DNS needs to resolve before Caddy can fetch a Let's Encrypt certificate.

Step 2: Install Docker and Docker Compose

On a fresh Ubuntu server:

sudo apt update
sudo apt install -y ca-certificates curl

sudo install -m 0755 -d /etc/apt/keyrings
sudo curl -fsSL https://download.docker.com/linux/ubuntu/gpg \
  -o /etc/apt/keyrings/docker.asc
sudo chmod a+r /etc/apt/keyrings/docker.asc

echo "deb [arch=$(dpkg --print-architecture) signed-by=/etc/apt/keyrings/docker.asc] \
  https://download.docker.com/linux/ubuntu $(. /etc/os-release && echo $VERSION_CODENAME) stable" | \
  sudo tee /etc/apt/sources.list.d/docker.list > /dev/null

sudo apt update
sudo apt install -y docker-ce docker-ce-cli containerd.io docker-buildx-plugin docker-compose-plugin

Confirm:

docker --version
docker compose version

Step 3: Open the Firewall

sudo ufw allow 22/tcp
sudo ufw allow 80/tcp
sudo ufw allow 443/tcp
sudo ufw enable

Caddy needs 80 for the ACME HTTP challenge and 443 for HTTPS. Prometheus, Grafana, and node_exporter stay on the internal Docker network.

Step 4: Create the Project Directory

sudo mkdir -p /opt/monitoring
cd /opt/monitoring
sudo mkdir -p prometheus-data grafana-data caddy-data caddy-config

Grafana's container runs as UID 472, and Prometheus runs as UID 65534 (nobody). Make sure both can write to their volumes:

sudo chown -R 472:472 /opt/monitoring/grafana-data
sudo chown -R 65534:65534 /opt/monitoring/prometheus-data

Skip this and your containers will crash-loop with permission-denied errors.

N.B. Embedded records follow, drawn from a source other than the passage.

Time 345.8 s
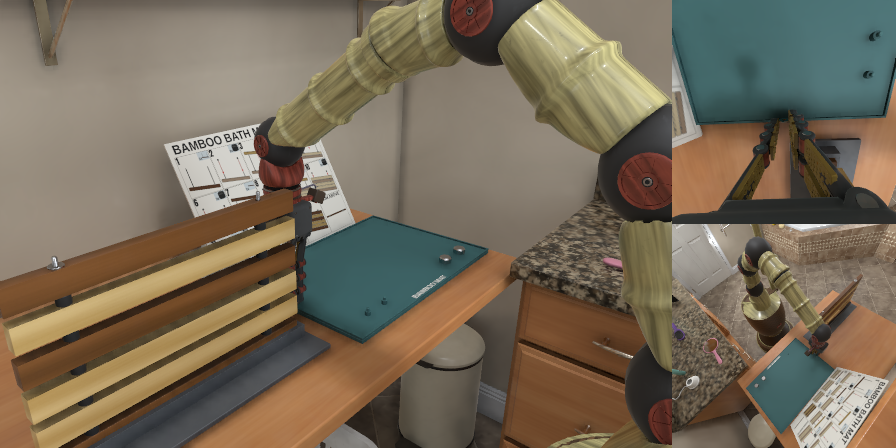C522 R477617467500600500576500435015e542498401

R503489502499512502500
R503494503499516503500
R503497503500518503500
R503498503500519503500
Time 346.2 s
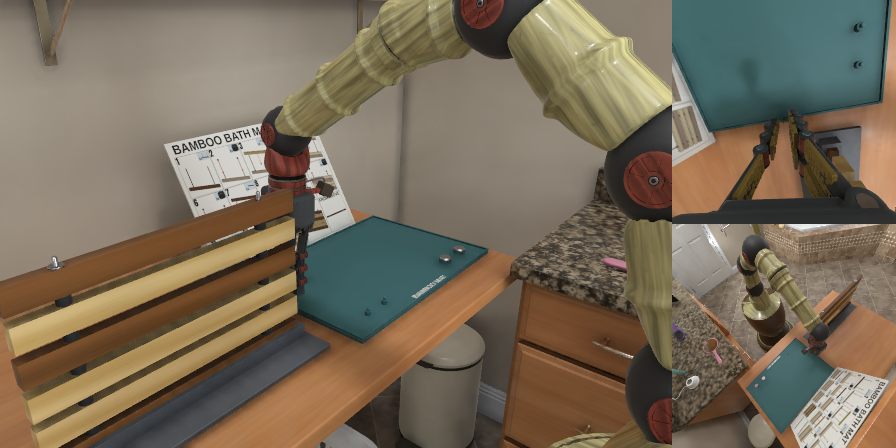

Step 5: Write the Prometheus Config

Create /opt/monitoring/prometheus.yml:

global:
  scrape_interval: 15s
  evaluation_interval: 15s
  external_labels:
    monitor: "vps"

scrape_configs:
  - job_name: "prometheus"
    static_configs:
      - targets: ["localhost:9090"]

  - job_name: "node"
    static_configs:
      - targets: ["node_exporter:9100"]
        labels:
          instance: "vps-1"

A few notes:

Targets use the Docker service names, not localhost. Containers on the same network resolve each other by name.
A 15 second scrape interval is plenty for a single host. Crank it down later if you start collecting application metrics.
Add a job per service you want to monitor. The node_exporter job covers everything happening on the host itself.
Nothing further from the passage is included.